CGI stands for Common Gateway Interface, a specification for transferring information between a World Wide Web server and a CGI program. A CGI program is any program designed to accept and return data that conforms to the CGI specification. The program could be written in any programming language, including C, Perl, Java or Visual Basic.
CGI programs are the most common way for Web servers to interact dynamically with users. Many HTML pages that contain forms, for example, use a CGI program to process the form's data once it's submitted. Another increasingly common way to provide dynamic feedback for Web users is to include script or programs that run on the user's machine rather than the Web server. These programs can be Java applet, Java scripts, or ActiveX controls. The use of CGI is a server-side solution because the processing occurs on the Web server.
One problem with CGI is that each time a CGI script is executed, a new process is started. For busy Web sites, this can slow down the server noticeably.
Tips
How to direct a browser to display a different HTML page
This is actually very simple to do in a CGI script. Instead of the usual header
Content-type: text/html
make your script print this
Location: URL to display
Don't forget the blank line afterwards.
How to write a No-Parse-Header script
When a server is returning to a browser the output from a script, it normally adds the elements of the header not supplied by the script. So by the time it reaches the browser, the Content-type header line output by your script is accompanied by header lines specifying information such as the date, the status code, and the server type.
If you want to prevent this happening, so your script can control the entire header, you need to create a no-parse-header script. It is amazingly simple to do this. All you need to do for most servers is make sure the name of your script starts with.

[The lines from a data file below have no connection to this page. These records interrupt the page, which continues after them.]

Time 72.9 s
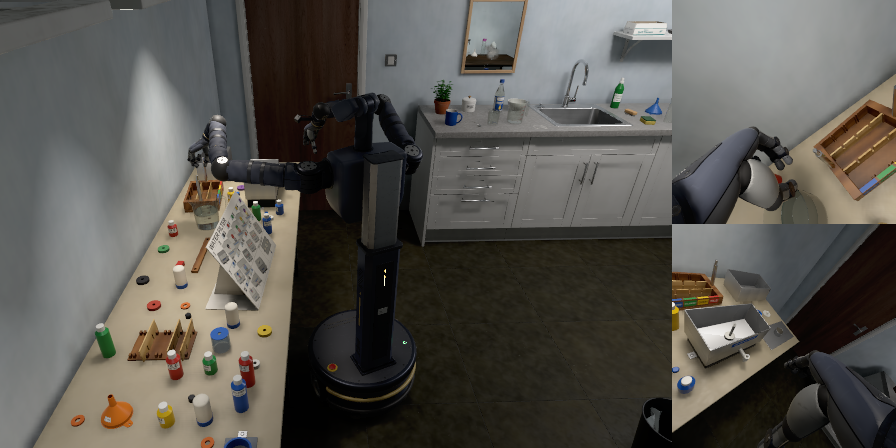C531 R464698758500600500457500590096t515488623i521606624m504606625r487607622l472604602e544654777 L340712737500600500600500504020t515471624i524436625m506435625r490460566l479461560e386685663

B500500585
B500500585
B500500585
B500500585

How to tell the browser to do nothing
You need to create a no-parse-header script. This script should return the header
HTTP/1.0 204 No Response
Browsers that handle this header correctly will do nothing. The MS Internet Explorer is one browser that does not handle this correctly; it displays a message to the user to say that the link "did not have a target".
Putting the Script and Form in One File
Having your web form and the corresponding CGI script in separate files in separate directories often makes them more difficult to manage if you have a lot of them. It would help to be able to put the script and the associated web pages into one script file (at the expense of a larger file). But if they are in a single script file, how will the script know whether to return the initial web page with the form, or to use the corresponding script to process the form data?

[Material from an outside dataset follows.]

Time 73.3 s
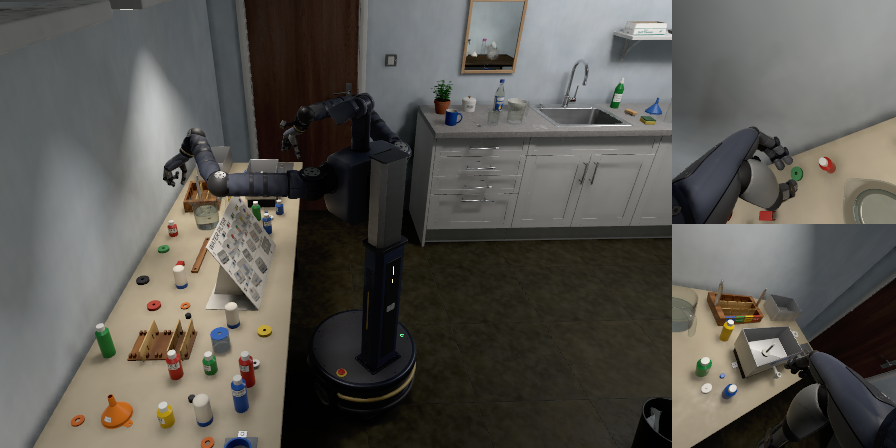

The answer lies in the ReadParse function, which knows, when a browser accesses the script, whether any form data is being supplied. If not, you can presume that the browser is accessing the script for the first time, and wants the web form. If the browser is sending form data, then it has already received the web form, has filled it out and wants the data to be processed by the script.
ReadParse knows whether it has received any form data and it tells you so. If there was form data, it returns the number of characters in the CGI bundle.
Testing File Names
When your script writes to a new file, you probably want it to create a new and unique name for the new file, one that doesn't conflict with any existing files, which would be overwritten. One way to create a new file name that's unique is to incorporate the process id and the time into the name. Perl's special variable, $$ returns the current pid and $^T returns the time (in seconds since 1970). So you could use something like $filename = "$$" "$^T" . ".html"; Neither alone will guarantee uniqueness since there are only a finite number of process id's, which are recycled, and your script could have been accessed twice within the same second.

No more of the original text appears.